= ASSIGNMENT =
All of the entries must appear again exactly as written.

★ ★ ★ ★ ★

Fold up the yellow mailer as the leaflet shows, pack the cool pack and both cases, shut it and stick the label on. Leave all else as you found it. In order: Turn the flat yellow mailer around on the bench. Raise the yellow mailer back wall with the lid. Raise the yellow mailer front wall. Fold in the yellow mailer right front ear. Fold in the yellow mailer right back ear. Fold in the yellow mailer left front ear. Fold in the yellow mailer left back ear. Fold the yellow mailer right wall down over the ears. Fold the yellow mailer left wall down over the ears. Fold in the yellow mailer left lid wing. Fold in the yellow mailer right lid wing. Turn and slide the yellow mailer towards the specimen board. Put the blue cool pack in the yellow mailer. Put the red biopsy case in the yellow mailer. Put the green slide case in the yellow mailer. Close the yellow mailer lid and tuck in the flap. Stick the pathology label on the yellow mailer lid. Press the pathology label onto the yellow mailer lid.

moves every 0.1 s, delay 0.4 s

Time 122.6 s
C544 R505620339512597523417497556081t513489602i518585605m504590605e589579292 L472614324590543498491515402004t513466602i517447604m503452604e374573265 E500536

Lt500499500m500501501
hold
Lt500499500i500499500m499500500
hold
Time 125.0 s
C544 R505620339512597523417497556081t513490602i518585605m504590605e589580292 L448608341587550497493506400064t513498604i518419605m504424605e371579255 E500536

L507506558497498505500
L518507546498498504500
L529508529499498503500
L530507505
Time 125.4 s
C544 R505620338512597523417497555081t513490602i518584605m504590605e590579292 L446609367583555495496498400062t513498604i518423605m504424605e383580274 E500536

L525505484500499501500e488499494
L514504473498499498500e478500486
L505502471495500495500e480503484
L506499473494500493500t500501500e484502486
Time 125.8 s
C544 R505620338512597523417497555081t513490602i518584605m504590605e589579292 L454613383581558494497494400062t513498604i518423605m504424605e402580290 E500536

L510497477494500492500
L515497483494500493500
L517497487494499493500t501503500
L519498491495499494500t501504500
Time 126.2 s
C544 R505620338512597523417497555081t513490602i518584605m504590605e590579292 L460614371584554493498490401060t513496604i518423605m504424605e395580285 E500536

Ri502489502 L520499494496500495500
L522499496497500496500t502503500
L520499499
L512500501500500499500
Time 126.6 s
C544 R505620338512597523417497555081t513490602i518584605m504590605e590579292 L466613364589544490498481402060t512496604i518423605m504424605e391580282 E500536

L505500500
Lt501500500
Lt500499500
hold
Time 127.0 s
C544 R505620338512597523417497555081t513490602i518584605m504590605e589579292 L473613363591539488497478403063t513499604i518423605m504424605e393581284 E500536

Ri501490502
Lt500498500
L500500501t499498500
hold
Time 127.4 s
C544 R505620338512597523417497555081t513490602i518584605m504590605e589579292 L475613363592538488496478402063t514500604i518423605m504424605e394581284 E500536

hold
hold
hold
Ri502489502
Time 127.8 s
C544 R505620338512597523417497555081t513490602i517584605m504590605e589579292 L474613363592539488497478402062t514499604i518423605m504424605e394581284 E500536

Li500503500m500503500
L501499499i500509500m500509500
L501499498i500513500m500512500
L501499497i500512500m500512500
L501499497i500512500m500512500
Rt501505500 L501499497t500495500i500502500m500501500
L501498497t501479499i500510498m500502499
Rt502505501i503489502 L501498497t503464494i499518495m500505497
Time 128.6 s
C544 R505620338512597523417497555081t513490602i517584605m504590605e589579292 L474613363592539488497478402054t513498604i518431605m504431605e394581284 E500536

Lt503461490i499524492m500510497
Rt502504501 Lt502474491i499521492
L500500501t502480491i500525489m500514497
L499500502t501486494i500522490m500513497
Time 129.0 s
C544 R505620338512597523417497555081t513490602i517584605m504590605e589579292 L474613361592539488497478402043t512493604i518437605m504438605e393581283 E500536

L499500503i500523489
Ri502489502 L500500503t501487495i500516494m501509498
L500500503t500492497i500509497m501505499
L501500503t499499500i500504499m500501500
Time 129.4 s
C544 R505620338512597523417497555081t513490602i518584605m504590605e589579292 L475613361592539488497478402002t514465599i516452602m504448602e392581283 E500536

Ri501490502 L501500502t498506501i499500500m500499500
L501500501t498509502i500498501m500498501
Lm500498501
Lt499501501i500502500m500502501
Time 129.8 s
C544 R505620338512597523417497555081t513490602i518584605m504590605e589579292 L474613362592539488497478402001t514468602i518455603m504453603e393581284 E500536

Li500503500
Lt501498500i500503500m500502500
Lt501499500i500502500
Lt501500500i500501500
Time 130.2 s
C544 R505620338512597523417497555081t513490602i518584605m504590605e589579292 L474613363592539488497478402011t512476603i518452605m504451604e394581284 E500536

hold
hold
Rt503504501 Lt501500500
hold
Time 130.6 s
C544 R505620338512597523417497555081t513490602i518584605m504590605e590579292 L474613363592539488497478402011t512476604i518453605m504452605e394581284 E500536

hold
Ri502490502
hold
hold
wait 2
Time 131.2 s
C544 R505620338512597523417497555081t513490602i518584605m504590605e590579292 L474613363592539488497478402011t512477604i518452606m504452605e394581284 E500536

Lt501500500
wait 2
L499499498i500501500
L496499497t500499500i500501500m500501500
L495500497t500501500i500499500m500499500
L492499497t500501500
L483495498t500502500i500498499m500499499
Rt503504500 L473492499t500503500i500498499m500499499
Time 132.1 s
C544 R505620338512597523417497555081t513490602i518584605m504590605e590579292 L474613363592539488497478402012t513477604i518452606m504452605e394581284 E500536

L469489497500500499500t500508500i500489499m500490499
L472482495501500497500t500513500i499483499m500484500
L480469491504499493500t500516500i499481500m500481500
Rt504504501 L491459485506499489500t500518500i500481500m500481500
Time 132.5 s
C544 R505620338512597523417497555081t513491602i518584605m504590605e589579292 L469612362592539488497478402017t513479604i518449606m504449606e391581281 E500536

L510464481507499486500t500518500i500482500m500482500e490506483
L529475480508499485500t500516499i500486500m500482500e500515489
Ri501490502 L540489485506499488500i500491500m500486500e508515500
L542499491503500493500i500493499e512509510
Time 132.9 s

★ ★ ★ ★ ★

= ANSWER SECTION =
Fold up the yellow mailer as the leaflet shows, pack the cool pack and both cases, shut it and stick the label on. Leave all else as you found it. In order: Turn the flat yellow mailer around on the bench. Raise the yellow mailer back wall with the lid. Raise the yellow mailer front wall. Fold in the yellow mailer right front ear. Fold in the yellow mailer right back ear. Fold in the yellow mailer left front ear. Fold in the yellow mailer left back ear. Fold the yellow mailer right wall down over the ears. Fold the yellow mailer left wall down over the ears. Fold in the yellow mailer left lid wing. Fold in the yellow mailer right lid wing. Turn and slide the yellow mailer towards the specimen board. Put the blue cool pack in the yellow mailer. Put the red biopsy case in the yellow mailer. Put the green slide case in the yellow mailer. Close the yellow mailer lid and tuck in the flap. Stick the pathology label on the yellow mailer lid. Press the pathology label onto the yellow mailer lid.

moves every 0.1 s, delay 0.4 s

Time 122.6 s
C544 R505620339512597523417497556081t513489602i518585605m504590605e589579292 L472614324590543498491515402004t513466602i517447604m503452604e374573265 E500536

Lt500499500m500501501
hold
Lt500499500i500499500m499500500
hold
Time 125.0 s
C544 R505620339512597523417497556081t513490602i518585605m504590605e589580292 L448608341587550497493506400064t513498604i518419605m504424605e371579255 E500536

L507506558497498505500
L518507546498498504500
L529508529499498503500
L530507505
Time 125.4 s
C544 R505620338512597523417497555081t513490602i518584605m504590605e590579292 L446609367583555495496498400062t513498604i518423605m504424605e383580274 E500536

L525505484500499501500e488499494
L514504473498499498500e478500486
L505502471495500495500e480503484
L506499473494500493500t500501500e484502486
Time 125.8 s
C544 R505620338512597523417497555081t513490602i518584605m504590605e589579292 L454613383581558494497494400062t513498604i518423605m504424605e402580290 E500536

L510497477494500492500
L515497483494500493500
L517497487494499493500t501503500
L519498491495499494500t501504500
Time 126.2 s
C544 R505620338512597523417497555081t513490602i518584605m504590605e590579292 L460614371584554493498490401060t513496604i518423605m504424605e395580285 E500536

Ri502489502 L520499494496500495500
L522499496497500496500t502503500
L520499499
L512500501500500499500
Time 126.6 s
C544 R505620338512597523417497555081t513490602i518584605m504590605e590579292 L466613364589544490498481402060t512496604i518423605m504424605e391580282 E500536

L505500500
Lt501500500
Lt500499500
hold
Time 127.0 s
C544 R505620338512597523417497555081t513490602i518584605m504590605e589579292 L473613363591539488497478403063t513499604i518423605m504424605e393581284 E500536

Ri501490502
Lt500498500
L500500501t499498500
hold
Time 127.4 s
C544 R505620338512597523417497555081t513490602i518584605m504590605e589579292 L475613363592538488496478402063t514500604i518423605m504424605e394581284 E500536

hold
hold
hold
Ri502489502
Time 127.8 s
C544 R505620338512597523417497555081t513490602i517584605m504590605e589579292 L474613363592539488497478402062t514499604i518423605m504424605e394581284 E500536

Li500503500m500503500
L501499499i500509500m500509500
L501499498i500513500m500512500
L501499497i500512500m500512500
L501499497i500512500m500512500
Rt501505500 L501499497t500495500i500502500m500501500
L501498497t501479499i500510498m500502499
Rt502505501i503489502 L501498497t503464494i499518495m500505497
Time 128.6 s
C544 R505620338512597523417497555081t513490602i517584605m504590605e589579292 L474613363592539488497478402054t513498604i518431605m504431605e394581284 E500536

Lt503461490i499524492m500510497
Rt502504501 Lt502474491i499521492
L500500501t502480491i500525489m500514497
L499500502t501486494i500522490m500513497
Time 129.0 s
C544 R505620338512597523417497555081t513490602i517584605m504590605e589579292 L474613361592539488497478402043t512493604i518437605m504438605e393581283 E500536

L499500503i500523489
Ri502489502 L500500503t501487495i500516494m501509498
L500500503t500492497i500509497m501505499
L501500503t499499500i500504499m500501500
Time 129.4 s
C544 R505620338512597523417497555081t513490602i518584605m504590605e589579292 L475613361592539488497478402002t514465599i516452602m504448602e392581283 E500536

Ri501490502 L501500502t498506501i499500500m500499500
L501500501t498509502i500498501m500498501
Lm500498501
Lt499501501i500502500m500502501
Time 129.8 s
C544 R505620338512597523417497555081t513490602i518584605m504590605e589579292 L474613362592539488497478402001t514468602i518455603m504453603e393581284 E500536

Li500503500
Lt501498500i500503500m500502500
Lt501499500i500502500
Lt501500500i500501500
Time 130.2 s
C544 R505620338512597523417497555081t513490602i518584605m504590605e589579292 L474613363592539488497478402011t512476603i518452605m504451604e394581284 E500536

hold
hold
Rt503504501 Lt501500500
hold
Time 130.6 s
C544 R505620338512597523417497555081t513490602i518584605m504590605e590579292 L474613363592539488497478402011t512476604i518453605m504452605e394581284 E500536

hold
Ri502490502
hold
hold
wait 2
Time 131.2 s
C544 R505620338512597523417497555081t513490602i518584605m504590605e590579292 L474613363592539488497478402011t512477604i518452606m504452605e394581284 E500536

Lt501500500
wait 2
L499499498i500501500
L496499497t500499500i500501500m500501500
L495500497t500501500i500499500m500499500
L492499497t500501500
L483495498t500502500i500498499m500499499
Rt503504500 L473492499t500503500i500498499m500499499
Time 132.1 s
C544 R505620338512597523417497555081t513490602i518584605m504590605e590579292 L474613363592539488497478402012t513477604i518452606m504452605e394581284 E500536

L469489497500500499500t500508500i500489499m500490499
L472482495501500497500t500513500i499483499m500484500
L480469491504499493500t500516500i499481500m500481500
Rt504504501 L491459485506499489500t500518500i500481500m500481500
Time 132.5 s
C544 R505620338512597523417497555081t513491602i518584605m504590605e589579292 L469612362592539488497478402017t513479604i518449606m504449606e391581281 E500536

L510464481507499486500t500518500i500482500m500482500e490506483
L529475480508499485500t500516499i500486500m500482500e500515489
Ri501490502 L540489485506499488500i500491500m500486500e508515500
L542499491503500493500i500493499e512509510
Time 132.9 s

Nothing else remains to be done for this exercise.